I hadn’t reconnected with “South Park” in ages. How long had it been? I dug around and found a Record-Eagle column I wrote about the series that also began with me saying I hadn’t checked in on the series for several years, and that was back in 2016.
But once again, my phone was blowing up about it, both from social media chatter and people I had first discovered the show with in high school asking if I was seeing the newest episode.
I was not, but the internet soon informed me that I was missing a vicious satire on the Trump administration, the sort of broadside that the rest of pop culture suddenly seems reluctant or afraid to produce.
Two weeks ago, the famously potty-mouthed animated Comedy Central series returned for its 27th season, following a two-year hiatus, and immediately planted its flag within the rancorous political landscape of 2025.
It would probably be easier to list the hot-button issues that didn’t factor into the episode, “Sermon on the Mount,” which found the show’s most pointedly offensive character, Cartman, bemoaning a cultural backlash to wokeness that has left him with no politically correct sensibilities to confront.
It introduced President Trump as a character — who happens to be literally in bed with Satan and in possession of freakishly small genitalia — in a story that references the Jeffrey Epstein files, the defunding of NPR, trade wars over tariffs and the administration’s lawsuits against media organizations.
The episode’s timing was either terrible or impeccable. “South Park” creators Trey Parker and Matt Stone had just finalized a $1.5 billion deal for the show’s streaming rights with Paramount.
The studio, which owns CBS, weeks earlier had announced it was ending “The Late Show With Stephen Colbert” for reasons it claimed were financial but were widely seen as political, since the company is finalizing a merger that requires approval from the federal government, and Colbert is a Trump critic.

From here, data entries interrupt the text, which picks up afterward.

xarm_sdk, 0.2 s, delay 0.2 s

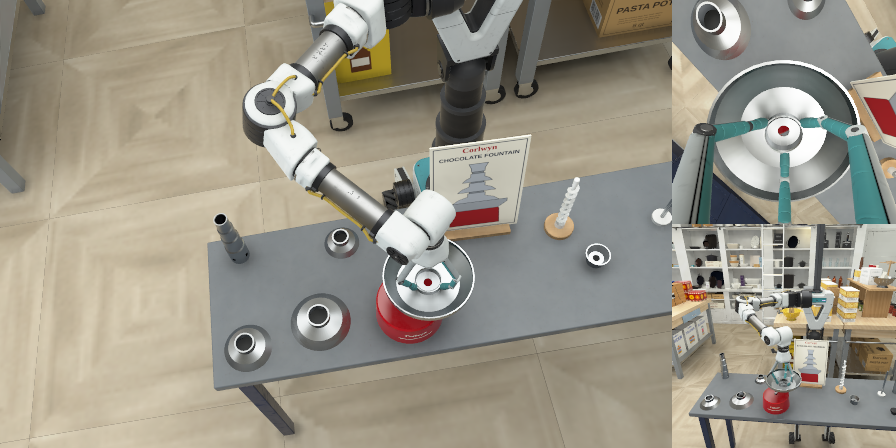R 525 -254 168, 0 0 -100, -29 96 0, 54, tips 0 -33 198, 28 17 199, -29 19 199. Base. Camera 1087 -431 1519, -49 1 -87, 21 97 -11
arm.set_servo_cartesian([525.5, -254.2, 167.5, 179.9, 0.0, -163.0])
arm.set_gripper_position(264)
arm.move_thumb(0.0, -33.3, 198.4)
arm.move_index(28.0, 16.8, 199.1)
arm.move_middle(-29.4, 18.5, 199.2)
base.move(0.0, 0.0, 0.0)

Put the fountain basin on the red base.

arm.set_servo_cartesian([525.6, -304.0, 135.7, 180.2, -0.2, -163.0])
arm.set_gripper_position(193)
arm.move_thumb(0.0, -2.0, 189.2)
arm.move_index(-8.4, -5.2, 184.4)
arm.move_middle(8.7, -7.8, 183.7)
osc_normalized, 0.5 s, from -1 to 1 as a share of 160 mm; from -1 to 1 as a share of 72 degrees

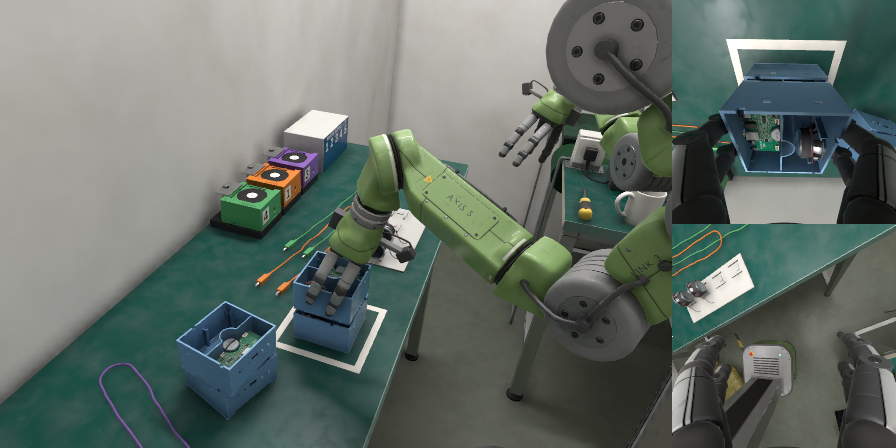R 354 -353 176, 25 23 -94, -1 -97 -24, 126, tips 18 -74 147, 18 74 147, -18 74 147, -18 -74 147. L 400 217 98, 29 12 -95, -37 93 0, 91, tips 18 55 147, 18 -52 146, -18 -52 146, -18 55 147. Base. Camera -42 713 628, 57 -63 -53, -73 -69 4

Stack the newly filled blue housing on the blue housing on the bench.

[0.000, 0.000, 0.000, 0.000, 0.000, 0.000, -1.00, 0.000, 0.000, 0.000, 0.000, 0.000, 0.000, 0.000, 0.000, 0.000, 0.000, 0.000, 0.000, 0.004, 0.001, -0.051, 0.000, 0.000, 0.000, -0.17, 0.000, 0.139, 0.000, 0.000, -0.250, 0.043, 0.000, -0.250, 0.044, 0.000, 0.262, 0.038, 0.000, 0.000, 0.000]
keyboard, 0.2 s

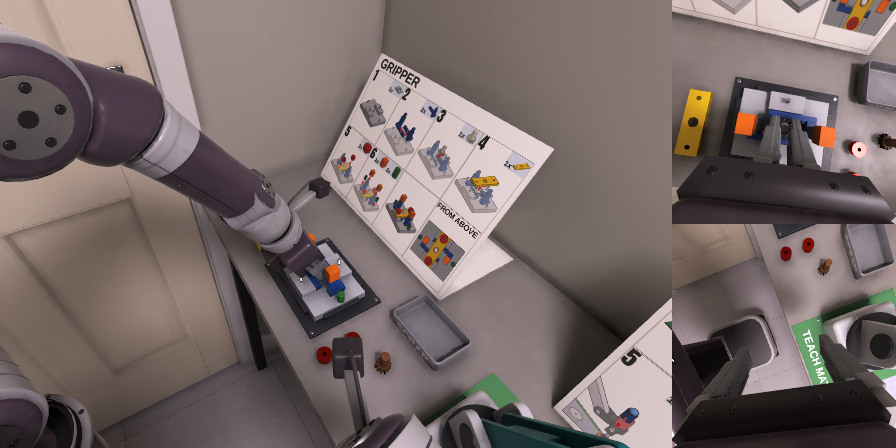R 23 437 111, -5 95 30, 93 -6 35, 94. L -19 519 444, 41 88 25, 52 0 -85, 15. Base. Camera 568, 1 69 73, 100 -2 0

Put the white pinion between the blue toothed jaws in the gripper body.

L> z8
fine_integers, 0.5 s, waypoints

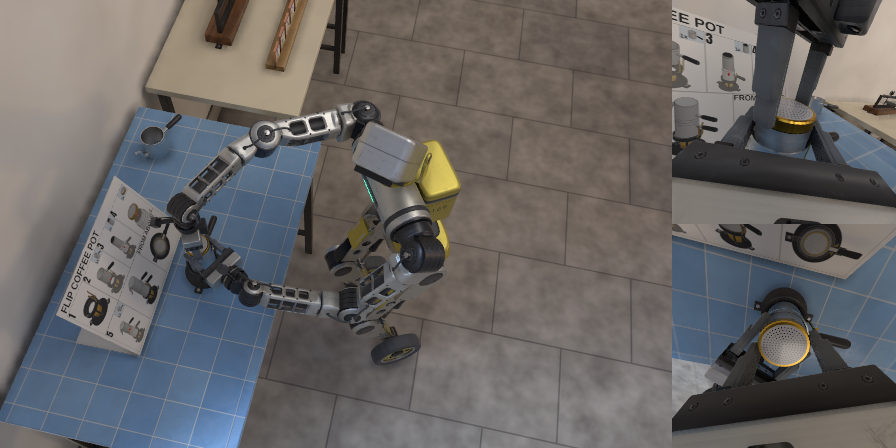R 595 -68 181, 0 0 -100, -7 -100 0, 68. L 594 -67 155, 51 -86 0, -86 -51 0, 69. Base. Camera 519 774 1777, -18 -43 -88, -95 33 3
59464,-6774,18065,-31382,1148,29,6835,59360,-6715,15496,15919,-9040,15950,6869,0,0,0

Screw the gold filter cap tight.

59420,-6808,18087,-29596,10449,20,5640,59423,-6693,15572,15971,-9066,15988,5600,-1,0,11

Live-viewing numbers doubled for “South Park’s” next episode, which went even harder. The kids’ school counselor, Mr. Mackey, suddenly unemployed and desperate for work, walks into an ICE recruitment center. He’s shown a training video in which Homeland Security secretary Kristi Noem shoots puppies as her elaborate makeup job deteriorates.
Mackey is immediately given a gun, put into a van and sent onto the streets to round up anybody who looks “suspicious,” ending with a raid on a “Dora the Explorer” live performance. Trump, reappearing with a supplicant miniature version of J.D. Vance, approves.
“South Park” has always worked on a quick turnaround, often inserting references and plot points based on events happening days before an episode airs, so it would have been unusual for the show not to mention the current political temperature.
But the gutsiness was nonetheless striking, as was the response. The White House issued a statement calling “South Park” a “fourth-rate show” that “hasn’t been relevant in 20 years.” Why address it, then? Clearly it has struck a nerve.
The conventional wisdom about pop culture in the Trump 2.0 era is that we’re now experiencing a widespread backlash to the “woke” politics of the last 10 years or so. “South Park” doesn’t fit this narrative, just as it did not conform to the liberal pieties of the Obama era.
“South Park” was post-woke before “woke” even registered as a concept. Even during the last decade, Parker and Stone operated with uncancelable impunity, skewering socially radioactive topics that nobody else would touch.
They have unique credibility in this moment because their politics are libertarian-coded and reactionary to whatever the dominant cultural narrative seems to be. If the worlds of entertainment and comedy are indeed moving rightward, as seems to be the case, why would “South Park” follow along?
Poor Cartman might be listless as cultural progressivism finds itself in retreat, but his creators, as usual, are right where they need to be.